Plusieurs autres voix répétaient cette même phrase. Il était à présent allongé sur la table de l’antre de Galista, elle était absente. Les écritures fusaient sur sa peau, implantant leurs flammes dans ses os. Il restait toutefois immobile, comme mort. Le décor se substitua soudainement au vide. Un bébé, lui, se tenait dans le noir. Des voiles blancs serpentants se dirigeaient vers lui. Soudain, d’autres, plus sombres, s’interposèrent pour enrouler le petit bébé qui disparut sous la couche de voiles. Lysga apparut de nouveau, les yeux noirs et des marques blanches déchirant ses poignets.

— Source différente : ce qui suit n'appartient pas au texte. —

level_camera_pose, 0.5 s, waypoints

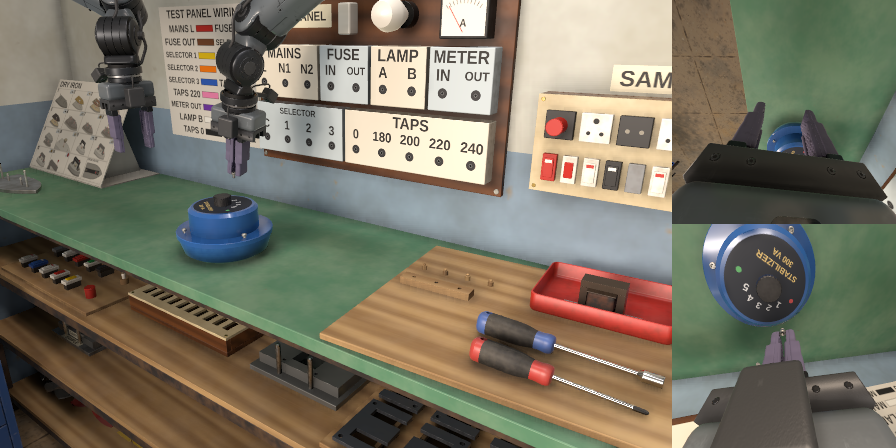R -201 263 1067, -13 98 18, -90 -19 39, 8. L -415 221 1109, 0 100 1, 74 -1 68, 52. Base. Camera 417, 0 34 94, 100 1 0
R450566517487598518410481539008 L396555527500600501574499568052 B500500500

Une lame apparut dans sa main, puis son père à sa droite. Il leva sa main d’un geste rapide pour lui inciser le cou. Le sang de Cody gicla, se propulsant sur son visage, ses vêtements. Il ne bougea pas.
Des rires sonores se déployaient. De plus en plus fort. Sa respiration s’accéléra puis se coupa. Ses poumons luttaient vainement, son sang se solidifiait dans ses veines, et un cri strident déchira ses tympans. Les yeux de Lysga s’ouvrirent brusquement, il était en sueur. Son rythme cardiaque était aux extrêmes, tandis que ses membres tremblaient exagérément. Ce n’était qu’un rêve. Il planta ses yeux sur le plafond de bois en respirant bruyamment. Il faisait encore nuit dehors, mais il était persuadé qu’il ne trouverait plus le sommeil ce soir. Il se demanda si toute sa vie ne résumerait plus qu’à ça : fuir Galista, supporter le feu dans son âme. L’image de son père se faisant déchirer la gorge par lui se rappela à sa mémoire. Il ferma fort les yeux pour l’effacer afin de se convaincre que jamais il ne ferait ça. Il se leva pour s’asseoir au sol, jambes tendues. Il resta ainsi pendant toute la nuit, se retenant de hurler, de pleurer, se contentant de supporter, d’espérer que c’était fini.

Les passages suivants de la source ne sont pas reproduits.